In recent years, companies such as Paques in the Netherlands and BioteQ in North America have developed mine-water treatment plants that reduce metal loadings by reacting sulphide gas with the mine water to form metal sulphides.
The basic principles behind this process are the production of hydrogen sulphide (H2S) from elemental sulphur via the action of anaerobic bacteria.
The sulphide is reacted with a solution containing target metals, and the metals are precipitated from solution as the insoluble sulphide. Dependent upon the solution chemistry and the target metals, pH adjustment of the solution may be required.
Such plants have been installed in several places around the world, including the BioteQ plants at the Caribou and Raglan mines in Canada and the Bisbee mine in Arizona.
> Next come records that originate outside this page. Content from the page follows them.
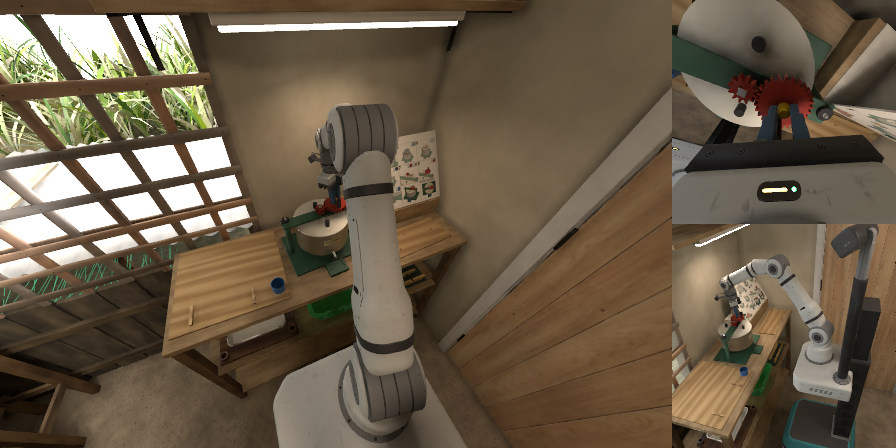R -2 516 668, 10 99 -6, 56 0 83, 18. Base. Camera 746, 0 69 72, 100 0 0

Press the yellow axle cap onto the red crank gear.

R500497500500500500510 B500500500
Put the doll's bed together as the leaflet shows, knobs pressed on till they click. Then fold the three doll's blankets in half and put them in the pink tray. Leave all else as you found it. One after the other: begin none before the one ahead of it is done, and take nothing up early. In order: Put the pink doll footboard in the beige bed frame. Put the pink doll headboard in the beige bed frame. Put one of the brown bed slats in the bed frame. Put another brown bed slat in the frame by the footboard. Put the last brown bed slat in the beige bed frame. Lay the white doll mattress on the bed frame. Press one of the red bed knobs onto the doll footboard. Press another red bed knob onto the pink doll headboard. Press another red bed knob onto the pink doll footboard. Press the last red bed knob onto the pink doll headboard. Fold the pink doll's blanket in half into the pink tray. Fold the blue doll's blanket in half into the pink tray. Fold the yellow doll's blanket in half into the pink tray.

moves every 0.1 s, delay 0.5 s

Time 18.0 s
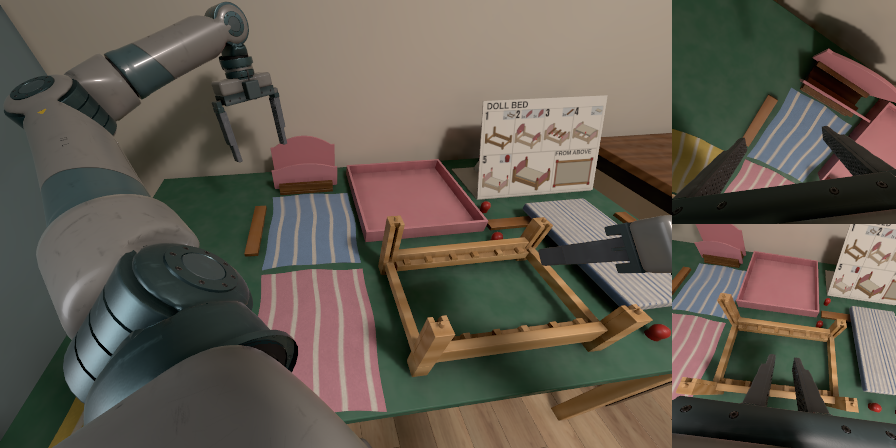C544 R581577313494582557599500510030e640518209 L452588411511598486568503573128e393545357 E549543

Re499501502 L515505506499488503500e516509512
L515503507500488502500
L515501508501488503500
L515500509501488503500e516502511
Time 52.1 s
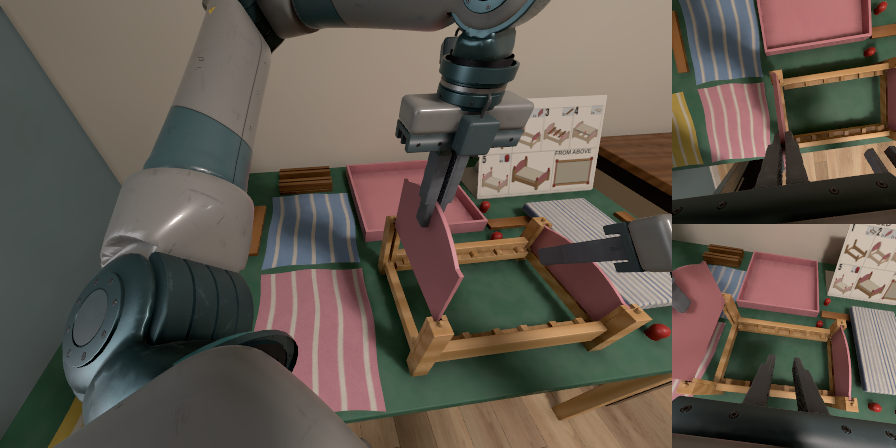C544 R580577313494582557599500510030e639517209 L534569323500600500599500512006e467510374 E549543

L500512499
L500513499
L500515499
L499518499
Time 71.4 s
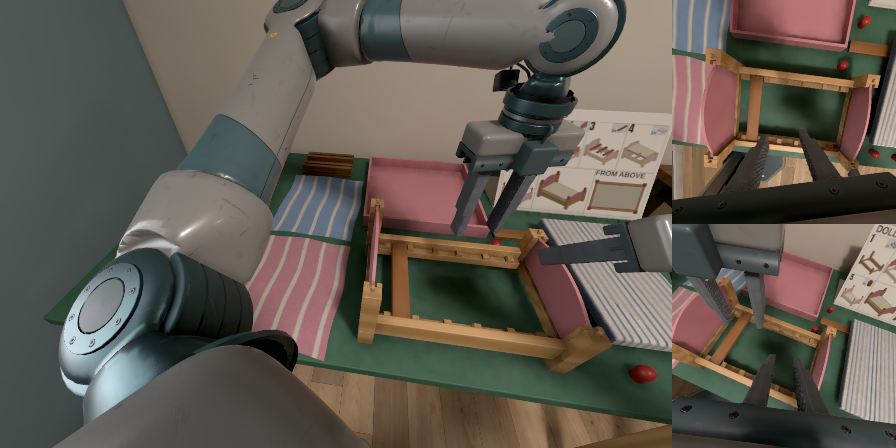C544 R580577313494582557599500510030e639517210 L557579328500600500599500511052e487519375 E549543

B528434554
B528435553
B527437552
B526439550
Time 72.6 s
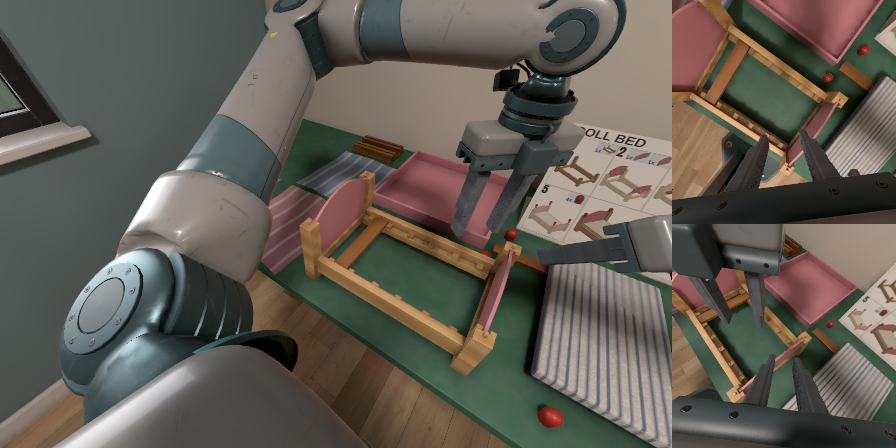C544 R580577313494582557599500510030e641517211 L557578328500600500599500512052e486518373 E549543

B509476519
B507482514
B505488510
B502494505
In these locations, the metal sulphide precipitate produced can be processed by conventional smelting operations, and metals that would otherwise be lost are recovered.
The operations have proved to have positive cash flows.

Conclusion

However, even if the ‘ore potential’ can be proven and the technology will recover economic amounts of metal, there may still be limited incentive to ‘re-mine’ many old mining districts. Challenges include new mining ventures being held responsible for past mining legacy, as well as any new disturbance, and the mere mention of metal value from these old districts could result in legal action from property owners or bankruptcy trustees who will lay claim to any recovered value.

So while reworking of mine wastes and recovery from mine waters has its advantages, it is acknowledged this is not always the most suitable solution. Sometimes only a well-engineered containment or mitigation solution is appropriate.